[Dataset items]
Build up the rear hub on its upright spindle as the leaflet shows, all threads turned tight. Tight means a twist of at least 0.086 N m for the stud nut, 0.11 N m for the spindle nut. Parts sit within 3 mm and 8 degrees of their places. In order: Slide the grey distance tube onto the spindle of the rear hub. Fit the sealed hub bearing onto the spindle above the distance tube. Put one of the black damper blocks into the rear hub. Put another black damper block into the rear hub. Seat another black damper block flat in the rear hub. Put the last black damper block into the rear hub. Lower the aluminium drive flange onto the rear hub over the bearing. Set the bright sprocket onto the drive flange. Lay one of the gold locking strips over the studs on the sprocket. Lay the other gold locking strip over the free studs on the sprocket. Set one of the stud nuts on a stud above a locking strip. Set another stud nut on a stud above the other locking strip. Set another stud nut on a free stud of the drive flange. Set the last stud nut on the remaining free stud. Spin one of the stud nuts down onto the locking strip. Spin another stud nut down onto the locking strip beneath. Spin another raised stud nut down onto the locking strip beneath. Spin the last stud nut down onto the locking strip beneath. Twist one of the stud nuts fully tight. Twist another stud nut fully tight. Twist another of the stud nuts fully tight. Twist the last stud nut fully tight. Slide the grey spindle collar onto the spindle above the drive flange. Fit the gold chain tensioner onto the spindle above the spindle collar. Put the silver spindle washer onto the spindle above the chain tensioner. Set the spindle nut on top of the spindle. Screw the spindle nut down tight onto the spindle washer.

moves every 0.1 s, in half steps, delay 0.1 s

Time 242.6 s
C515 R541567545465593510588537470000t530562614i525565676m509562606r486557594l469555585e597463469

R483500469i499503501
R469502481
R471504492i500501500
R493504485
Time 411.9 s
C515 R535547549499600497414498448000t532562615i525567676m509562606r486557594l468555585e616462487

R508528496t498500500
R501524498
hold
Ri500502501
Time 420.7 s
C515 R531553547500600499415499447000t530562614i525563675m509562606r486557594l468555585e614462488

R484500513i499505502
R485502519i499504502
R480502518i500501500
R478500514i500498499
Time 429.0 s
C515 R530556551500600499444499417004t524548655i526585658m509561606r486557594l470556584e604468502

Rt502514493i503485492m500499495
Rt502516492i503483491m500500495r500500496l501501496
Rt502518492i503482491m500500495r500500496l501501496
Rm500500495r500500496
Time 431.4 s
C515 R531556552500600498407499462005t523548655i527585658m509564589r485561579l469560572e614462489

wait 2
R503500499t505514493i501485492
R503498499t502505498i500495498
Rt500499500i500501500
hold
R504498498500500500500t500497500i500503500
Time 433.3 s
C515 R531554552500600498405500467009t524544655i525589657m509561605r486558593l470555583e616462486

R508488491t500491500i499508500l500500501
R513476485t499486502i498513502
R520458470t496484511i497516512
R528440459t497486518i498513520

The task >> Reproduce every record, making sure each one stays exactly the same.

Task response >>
Build up the rear hub on its upright spindle as the leaflet shows, all threads turned tight. Tight means a twist of at least 0.086 N m for the stud nut, 0.11 N m for the spindle nut. Parts sit within 3 mm and 8 degrees of their places. In order: Slide the grey distance tube onto the spindle of the rear hub. Fit the sealed hub bearing onto the spindle above the distance tube. Put one of the black damper blocks into the rear hub. Put another black damper block into the rear hub. Seat another black damper block flat in the rear hub. Put the last black damper block into the rear hub. Lower the aluminium drive flange onto the rear hub over the bearing. Set the bright sprocket onto the drive flange. Lay one of the gold locking strips over the studs on the sprocket. Lay the other gold locking strip over the free studs on the sprocket. Set one of the stud nuts on a stud above a locking strip. Set another stud nut on a stud above the other locking strip. Set another stud nut on a free stud of the drive flange. Set the last stud nut on the remaining free stud. Spin one of the stud nuts down onto the locking strip. Spin another stud nut down onto the locking strip beneath. Spin another raised stud nut down onto the locking strip beneath. Spin the last stud nut down onto the locking strip beneath. Twist one of the stud nuts fully tight. Twist another stud nut fully tight. Twist another of the stud nuts fully tight. Twist the last stud nut fully tight. Slide the grey spindle collar onto the spindle above the drive flange. Fit the gold chain tensioner onto the spindle above the spindle collar. Put the silver spindle washer onto the spindle above the chain tensioner. Set the spindle nut on top of the spindle. Screw the spindle nut down tight onto the spindle washer.

moves every 0.1 s, in half steps, delay 0.1 s

Time 242.6 s
C515 R541567545465593510588537470000t530562614i525565676m509562606r486557594l469555585e597463469

R483500469i499503501
R469502481
R471504492i500501500
R493504485
Time 411.9 s
C515 R535547549499600497414498448000t532562615i525567676m509562606r486557594l468555585e616462487

R508528496t498500500
R501524498
hold
Ri500502501
Time 420.7 s
C515 R531553547500600499415499447000t530562614i525563675m509562606r486557594l468555585e614462488

R484500513i499505502
R485502519i499504502
R480502518i500501500
R478500514i500498499
Time 429.0 s
C515 R530556551500600499444499417004t524548655i526585658m509561606r486557594l470556584e604468502

Rt502514493i503485492m500499495
Rt502516492i503483491m500500495r500500496l501501496
Rt502518492i503482491m500500495r500500496l501501496
Rm500500495r500500496
Time 431.4 s
C515 R531556552500600498407499462005t523548655i527585658m509564589r485561579l469560572e614462489

wait 2
R503500499t505514493i501485492
R503498499t502505498i500495498
Rt500499500i500501500
hold
R504498498500500500500t500497500i500503500
Time 433.3 s
C515 R531554552500600498405500467009t524544655i525589657m509561605r486558593l470555583e616462486

R508488491t500491500i499508500l500500501
R513476485t499486502i498513502
R520458470t496484511i497516512
R528440459t497486518i498513520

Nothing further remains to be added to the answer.